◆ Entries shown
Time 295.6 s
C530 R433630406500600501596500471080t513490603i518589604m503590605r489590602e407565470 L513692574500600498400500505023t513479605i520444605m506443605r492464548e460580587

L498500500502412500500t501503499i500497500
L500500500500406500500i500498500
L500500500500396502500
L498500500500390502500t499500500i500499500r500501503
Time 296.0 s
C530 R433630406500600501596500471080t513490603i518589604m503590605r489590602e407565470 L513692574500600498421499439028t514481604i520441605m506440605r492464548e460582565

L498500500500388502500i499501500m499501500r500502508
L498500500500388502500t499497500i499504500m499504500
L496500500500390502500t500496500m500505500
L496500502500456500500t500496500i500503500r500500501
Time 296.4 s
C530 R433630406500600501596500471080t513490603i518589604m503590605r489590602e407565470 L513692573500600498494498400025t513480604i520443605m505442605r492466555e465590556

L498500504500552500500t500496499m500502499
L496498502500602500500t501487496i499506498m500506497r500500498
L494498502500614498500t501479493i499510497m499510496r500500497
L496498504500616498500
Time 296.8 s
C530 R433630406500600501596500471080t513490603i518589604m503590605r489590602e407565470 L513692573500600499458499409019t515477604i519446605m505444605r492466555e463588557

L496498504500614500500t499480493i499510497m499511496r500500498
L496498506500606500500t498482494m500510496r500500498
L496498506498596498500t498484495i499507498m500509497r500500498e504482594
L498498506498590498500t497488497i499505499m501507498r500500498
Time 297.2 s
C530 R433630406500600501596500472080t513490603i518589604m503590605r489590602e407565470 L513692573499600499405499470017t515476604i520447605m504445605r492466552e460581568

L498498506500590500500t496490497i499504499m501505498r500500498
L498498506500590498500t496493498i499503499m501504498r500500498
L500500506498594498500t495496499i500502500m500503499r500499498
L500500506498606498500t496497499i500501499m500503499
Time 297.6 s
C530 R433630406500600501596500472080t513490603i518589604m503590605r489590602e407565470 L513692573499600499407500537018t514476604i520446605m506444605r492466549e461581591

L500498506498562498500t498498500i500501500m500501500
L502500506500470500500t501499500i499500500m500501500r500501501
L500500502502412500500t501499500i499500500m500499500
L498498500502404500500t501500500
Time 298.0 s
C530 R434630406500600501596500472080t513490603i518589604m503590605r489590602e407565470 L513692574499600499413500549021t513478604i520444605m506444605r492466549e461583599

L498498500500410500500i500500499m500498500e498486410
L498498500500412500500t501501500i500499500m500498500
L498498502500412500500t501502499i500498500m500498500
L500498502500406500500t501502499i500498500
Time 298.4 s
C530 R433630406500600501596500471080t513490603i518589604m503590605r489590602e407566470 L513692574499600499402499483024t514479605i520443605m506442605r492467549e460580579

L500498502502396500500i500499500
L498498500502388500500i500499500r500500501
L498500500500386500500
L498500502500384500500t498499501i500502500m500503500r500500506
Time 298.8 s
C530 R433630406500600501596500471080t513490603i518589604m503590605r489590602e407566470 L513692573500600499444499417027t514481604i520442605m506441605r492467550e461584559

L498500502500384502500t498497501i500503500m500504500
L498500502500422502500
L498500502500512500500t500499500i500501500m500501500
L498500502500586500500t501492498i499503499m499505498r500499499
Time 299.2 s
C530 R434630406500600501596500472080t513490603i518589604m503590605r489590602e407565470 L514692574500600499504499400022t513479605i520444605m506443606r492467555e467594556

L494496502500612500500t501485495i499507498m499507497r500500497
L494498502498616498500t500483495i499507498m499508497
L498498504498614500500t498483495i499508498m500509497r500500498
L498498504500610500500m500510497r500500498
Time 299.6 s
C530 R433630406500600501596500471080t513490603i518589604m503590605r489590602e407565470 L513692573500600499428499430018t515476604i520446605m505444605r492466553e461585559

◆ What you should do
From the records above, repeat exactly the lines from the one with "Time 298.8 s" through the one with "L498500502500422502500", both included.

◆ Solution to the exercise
Time 298.8 s
C530 R433630406500600501596500471080t513490603i518589604m503590605r489590602e407566470 L513692573500600499444499417027t514481604i520442605m506441605r492467550e461584559

L498500502500384502500t498497501i500503500m500504500
L498500502500422502500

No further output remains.